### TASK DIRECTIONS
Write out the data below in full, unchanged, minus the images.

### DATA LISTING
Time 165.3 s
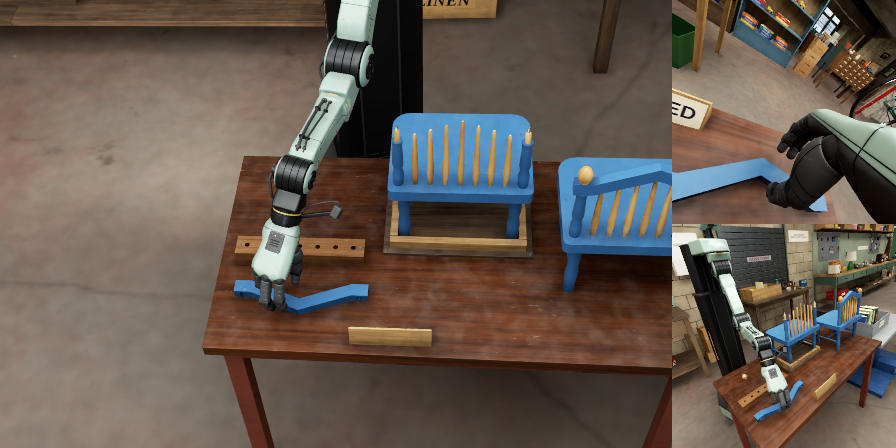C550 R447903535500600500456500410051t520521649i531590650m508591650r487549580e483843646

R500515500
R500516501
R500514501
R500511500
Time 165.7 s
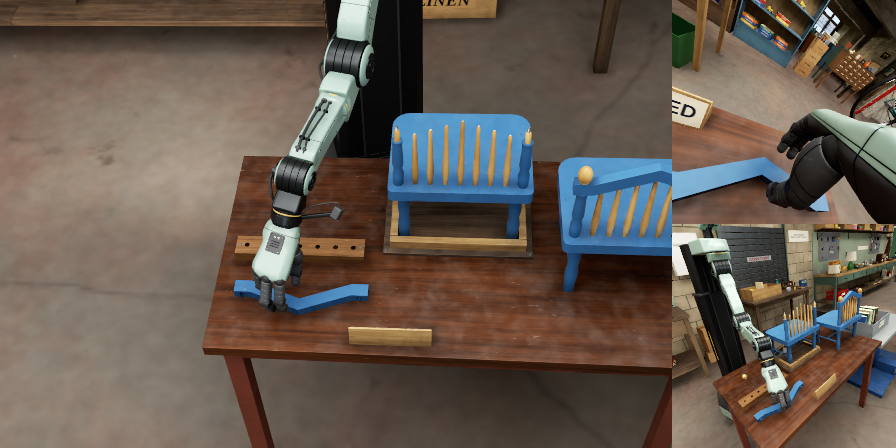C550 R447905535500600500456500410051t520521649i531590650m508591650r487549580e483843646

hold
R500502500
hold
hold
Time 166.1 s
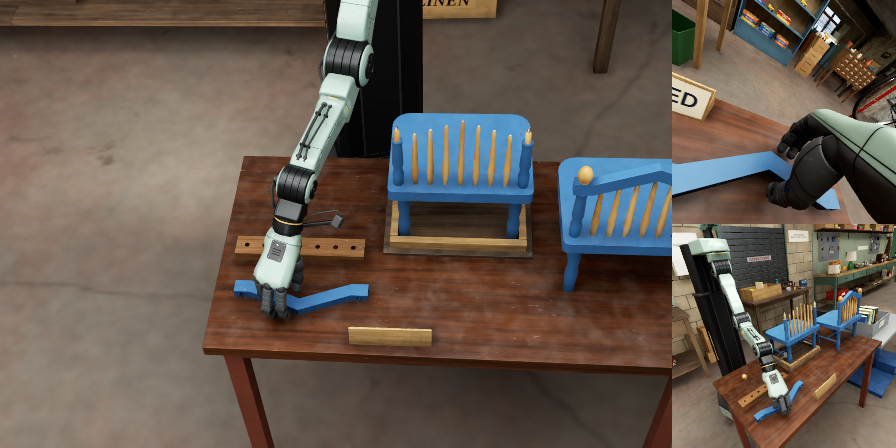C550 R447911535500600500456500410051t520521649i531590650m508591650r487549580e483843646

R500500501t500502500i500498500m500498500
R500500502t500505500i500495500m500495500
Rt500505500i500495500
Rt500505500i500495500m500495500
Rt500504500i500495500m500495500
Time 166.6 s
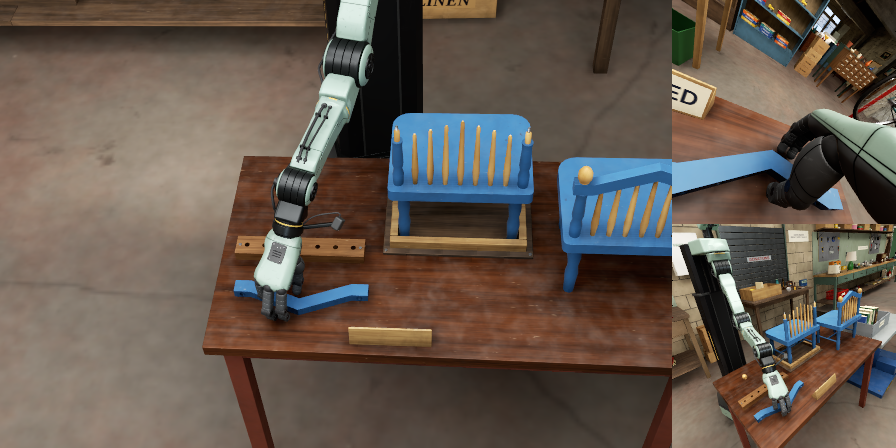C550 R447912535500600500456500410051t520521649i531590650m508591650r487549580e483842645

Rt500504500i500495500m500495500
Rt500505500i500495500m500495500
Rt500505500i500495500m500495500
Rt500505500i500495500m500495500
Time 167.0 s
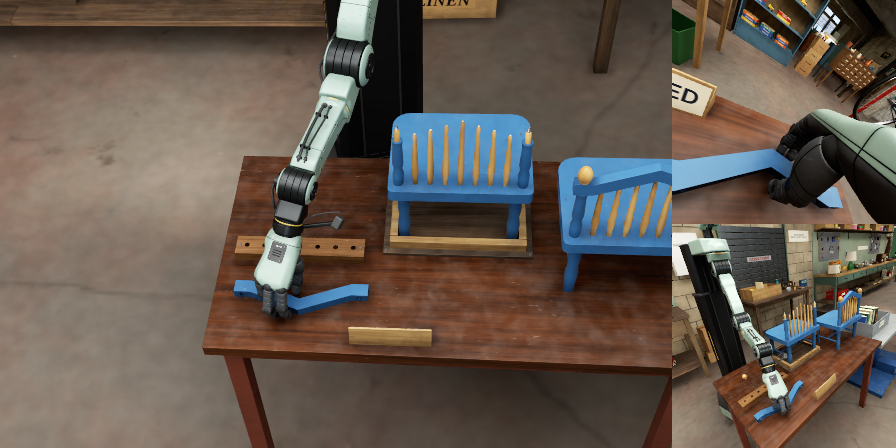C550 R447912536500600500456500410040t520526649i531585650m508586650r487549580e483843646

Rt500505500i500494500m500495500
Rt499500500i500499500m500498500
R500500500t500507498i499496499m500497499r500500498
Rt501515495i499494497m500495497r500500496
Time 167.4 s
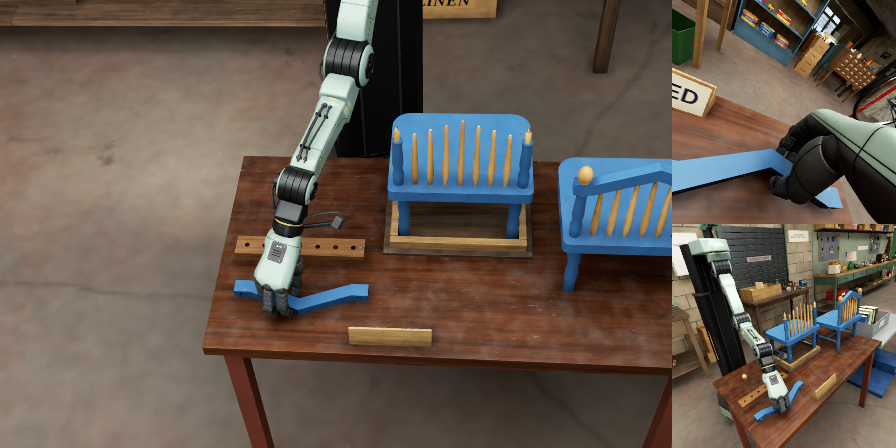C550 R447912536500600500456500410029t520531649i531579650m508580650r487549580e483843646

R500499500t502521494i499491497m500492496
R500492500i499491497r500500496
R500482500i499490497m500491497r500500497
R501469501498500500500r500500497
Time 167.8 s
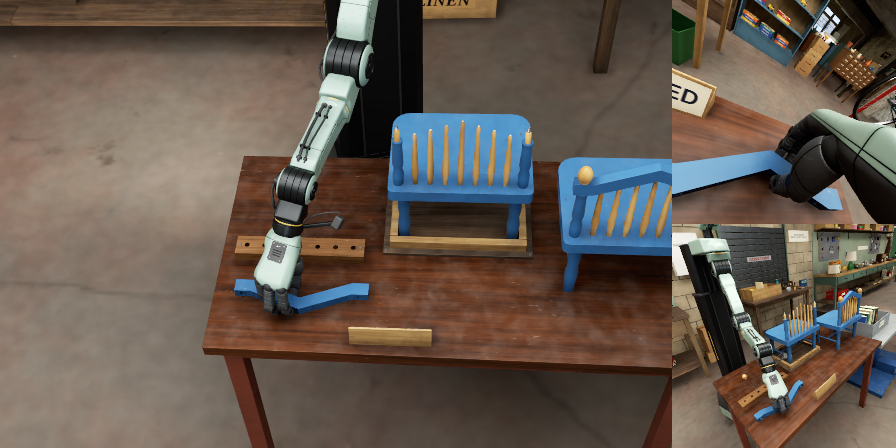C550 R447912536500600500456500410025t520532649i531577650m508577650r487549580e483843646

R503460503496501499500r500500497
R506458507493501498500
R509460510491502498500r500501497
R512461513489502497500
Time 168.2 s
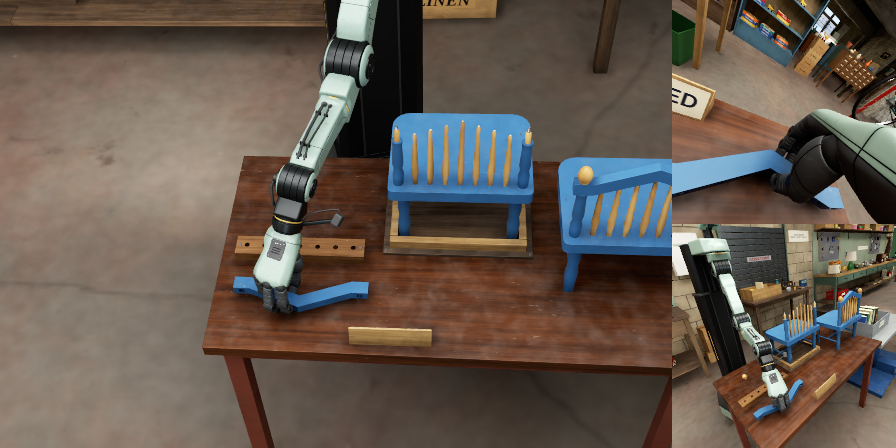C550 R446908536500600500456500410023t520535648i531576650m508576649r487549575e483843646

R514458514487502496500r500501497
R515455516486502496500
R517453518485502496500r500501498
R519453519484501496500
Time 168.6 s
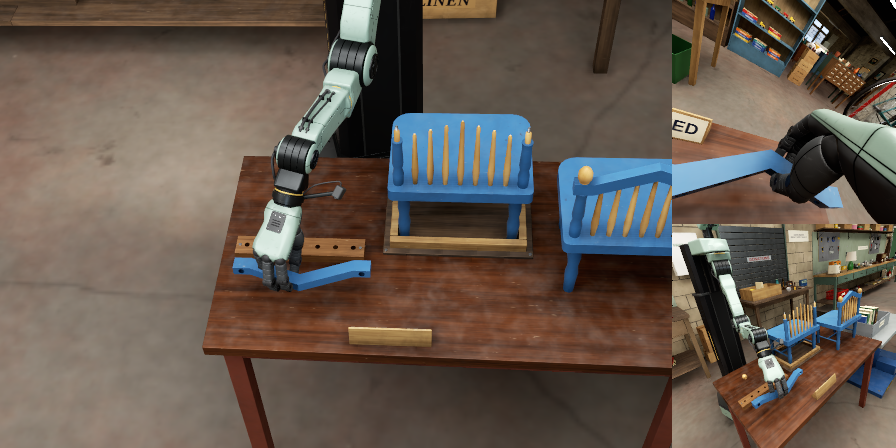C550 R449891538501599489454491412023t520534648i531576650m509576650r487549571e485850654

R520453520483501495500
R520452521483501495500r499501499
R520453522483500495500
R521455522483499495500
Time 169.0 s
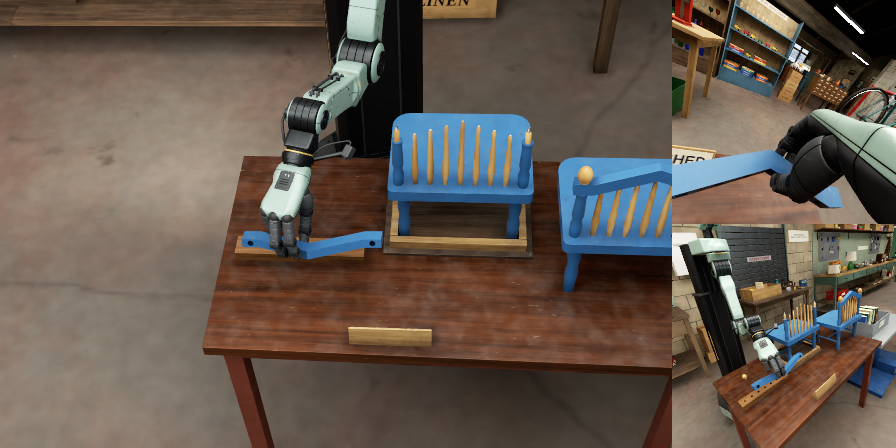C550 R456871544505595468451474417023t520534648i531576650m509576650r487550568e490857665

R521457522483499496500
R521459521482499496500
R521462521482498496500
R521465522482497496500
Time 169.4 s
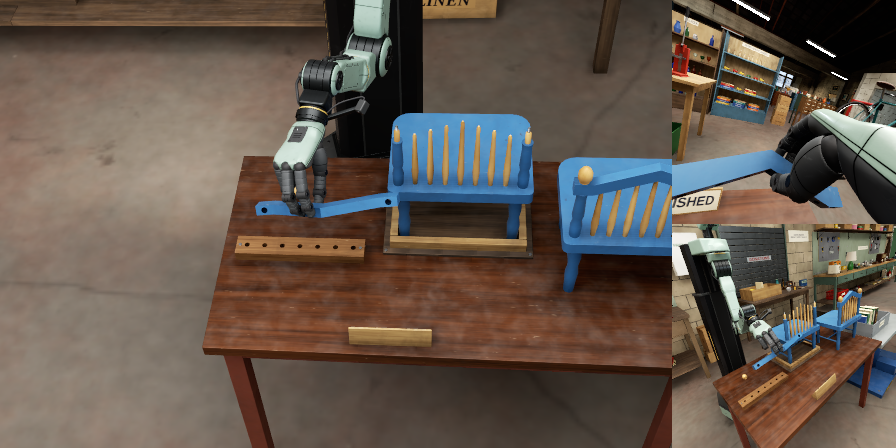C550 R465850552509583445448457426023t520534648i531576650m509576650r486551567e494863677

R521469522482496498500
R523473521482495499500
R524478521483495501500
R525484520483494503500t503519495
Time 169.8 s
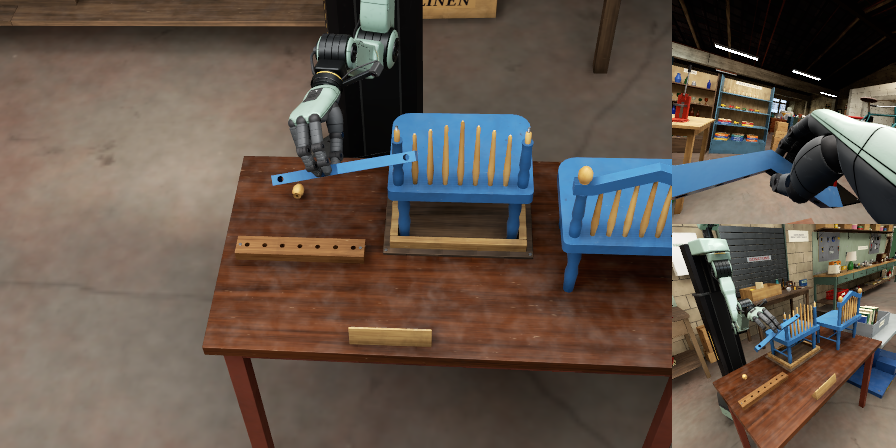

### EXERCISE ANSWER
Time 165.3 s
C550 R447903535500600500456500410051t520521649i531590650m508591650r487549580e483843646

R500515500
R500516501
R500514501
R500511500
Time 165.7 s
C550 R447905535500600500456500410051t520521649i531590650m508591650r487549580e483843646

hold
R500502500
hold
hold
Time 166.1 s
C550 R447911535500600500456500410051t520521649i531590650m508591650r487549580e483843646

R500500501t500502500i500498500m500498500
R500500502t500505500i500495500m500495500
Rt500505500i500495500
Rt500505500i500495500m500495500
Rt500504500i500495500m500495500
Time 166.6 s
C550 R447912535500600500456500410051t520521649i531590650m508591650r487549580e483842645

Rt500504500i500495500m500495500
Rt500505500i500495500m500495500
Rt500505500i500495500m500495500
Rt500505500i500495500m500495500
Time 167.0 s
C550 R447912536500600500456500410040t520526649i531585650m508586650r487549580e483843646

Rt500505500i500494500m500495500
Rt499500500i500499500m500498500
R500500500t500507498i499496499m500497499r500500498
Rt501515495i499494497m500495497r500500496
Time 167.4 s
C550 R447912536500600500456500410029t520531649i531579650m508580650r487549580e483843646

R500499500t502521494i499491497m500492496
R500492500i499491497r500500496
R500482500i499490497m500491497r500500497
R501469501498500500500r500500497
Time 167.8 s
C550 R447912536500600500456500410025t520532649i531577650m508577650r487549580e483843646

R503460503496501499500r500500497
R506458507493501498500
R509460510491502498500r500501497
R512461513489502497500
Time 168.2 s
C550 R446908536500600500456500410023t520535648i531576650m508576649r487549575e483843646

R514458514487502496500r500501497
R515455516486502496500
R517453518485502496500r500501498
R519453519484501496500
Time 168.6 s
C550 R449891538501599489454491412023t520534648i531576650m509576650r487549571e485850654

R520453520483501495500
R520452521483501495500r499501499
R520453522483500495500
R521455522483499495500
Time 169.0 s
C550 R456871544505595468451474417023t520534648i531576650m509576650r487550568e490857665

R521457522483499496500
R521459521482499496500
R521462521482498496500
R521465522482497496500
Time 169.4 s
C550 R465850552509583445448457426023t520534648i531576650m509576650r486551567e494863677

R521469522482496498500
R523473521482495499500
R524478521483495501500
R525484520483494503500t503519495
Time 169.8 s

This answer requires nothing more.